Table 3.1.2-5 identifies that aging will be managed for the SG Anti-Vibration Bars (AVBs) by the Water Chemistry Program and the Steam Generator Integrity Program for cracking due to SCC. Table 3.1.2-5 also refers to NUREG 1801, Volume 2, line item (IV.D1.2-h) and table 1 line item (3.1.1-19) which refer to loss of material associated with FAC for this line item.

Provide an explanation for the discrepancy between the aging effect identified in the license renewal application and what is identified in GALL (including the further evaluation section of the LRA) and provide any corrections. Discuss how SG secondary side inspections will be used to assess degradation in the AVBs in light of the ten elements of an AMP.

NMC Response:

In Section 3.0.2 of the LRA, under Table Usage (see p. 3-12 through 3-13), we stated that when a PBNP table 2 line item was not entirely consistent with the equivalent GALL line item, parentheses would be used around the GALL reference(s) and further explanation would be included in the Notes. In the case of the AVBs, parentheses were used, and Notes F and H indicated that the material and aging effect were different than what was identified in the GALL.

Additionally, the Discussion column of table 1 line item 3.1.1-19 references the further evaluation documented in Section 3.1.2.2.12 of the LRA. This LRA section states:

Tube support lattice bars are fabricated from either stainless steel or Alloy 600 in the PBNP replacement steam generators. These materials are not susceptible to FAC.

However, these materials are susceptible to cracking, which is managed by the Water Chemistry Control Program, and augmented by the Steam Generator Integrity Program, which provides for secondary side inspections to verify the effectiveness of water chemistry control."

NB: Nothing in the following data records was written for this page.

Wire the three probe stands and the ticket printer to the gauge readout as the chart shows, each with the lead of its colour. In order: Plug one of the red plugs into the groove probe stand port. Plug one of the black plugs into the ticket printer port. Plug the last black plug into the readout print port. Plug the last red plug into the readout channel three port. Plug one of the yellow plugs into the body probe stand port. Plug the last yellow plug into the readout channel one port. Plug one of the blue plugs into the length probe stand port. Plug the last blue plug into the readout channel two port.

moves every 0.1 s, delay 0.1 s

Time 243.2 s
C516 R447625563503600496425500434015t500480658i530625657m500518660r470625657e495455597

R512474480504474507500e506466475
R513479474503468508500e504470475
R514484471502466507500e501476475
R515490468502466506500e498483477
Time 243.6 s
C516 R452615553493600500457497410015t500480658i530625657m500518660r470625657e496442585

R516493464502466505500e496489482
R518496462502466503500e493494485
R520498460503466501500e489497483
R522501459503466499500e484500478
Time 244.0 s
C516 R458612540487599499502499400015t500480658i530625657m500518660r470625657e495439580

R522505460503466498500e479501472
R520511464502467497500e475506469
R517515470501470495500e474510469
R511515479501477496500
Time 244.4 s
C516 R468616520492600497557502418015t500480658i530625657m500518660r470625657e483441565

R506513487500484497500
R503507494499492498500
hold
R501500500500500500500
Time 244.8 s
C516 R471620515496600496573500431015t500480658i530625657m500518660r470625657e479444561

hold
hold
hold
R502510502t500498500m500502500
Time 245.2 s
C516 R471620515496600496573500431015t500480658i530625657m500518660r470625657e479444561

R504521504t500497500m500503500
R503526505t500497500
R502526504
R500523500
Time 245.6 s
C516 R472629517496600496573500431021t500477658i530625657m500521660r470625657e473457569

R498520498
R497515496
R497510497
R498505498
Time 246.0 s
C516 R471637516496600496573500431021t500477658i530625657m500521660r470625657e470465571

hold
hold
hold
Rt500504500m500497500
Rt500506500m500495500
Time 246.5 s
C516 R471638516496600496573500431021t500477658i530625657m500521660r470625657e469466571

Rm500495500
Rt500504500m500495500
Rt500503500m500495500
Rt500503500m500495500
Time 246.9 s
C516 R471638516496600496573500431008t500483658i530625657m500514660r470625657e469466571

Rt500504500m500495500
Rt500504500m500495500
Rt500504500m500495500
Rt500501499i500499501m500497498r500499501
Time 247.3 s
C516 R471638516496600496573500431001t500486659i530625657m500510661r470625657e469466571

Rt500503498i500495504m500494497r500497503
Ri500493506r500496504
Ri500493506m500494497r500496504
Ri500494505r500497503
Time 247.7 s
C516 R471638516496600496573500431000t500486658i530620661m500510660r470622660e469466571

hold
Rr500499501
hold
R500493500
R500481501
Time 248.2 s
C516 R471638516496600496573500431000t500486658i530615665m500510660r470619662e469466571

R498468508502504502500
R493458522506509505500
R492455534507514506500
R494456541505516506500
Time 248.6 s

The Steam Generator Integrity Program (LRA Section B2.1.19) is used in conjunction with the Water Chemistry Control Program (LRA Section B2.1.24) to manage cracking due to stress corrosion cracking (SCC) for the AVBs. The Water Chemistry Control Program conforms to the guidelines in EPRI TR-102134, Rev. 5. The Water Chemistry Control Program mitigates aging effects, such as cracking due to SCC, by controlling the environment to which the secondary-side of the steam generators are exposed. Aging effects are minimized by controlling the chemical species that cause the underlying mechanisms that result in this aging effect. The Enclosure 3

program provides assurance that an elevated level of contaminants and oxygen do not exist on the secondary-side of the steam generators, and thus minimizes the occurrences of this aging effect. A water chemistry control program has been in use since early plant operation and has been effective at maintaining the desired system water chemistry and detecting abnormal conditions, which have been corrected in an expedient manner. No verification inspections are required by the Water Chemistry Control Program, since the secondary-side of the steam generators is not a low flow or stagnant area. Therefore, the Water Chemistry Control Program alone effectively manages this aging effect on the secondary-side of the steam generators.

However, PBNP conservatively included the Steam Generator Integrity Program to augment the Water Chemistry Control Program to verify the effectiveness of water chemistry control. The internal secondary-side inspections credited within the Steam Generator Integrity Program would be used to provide this verification.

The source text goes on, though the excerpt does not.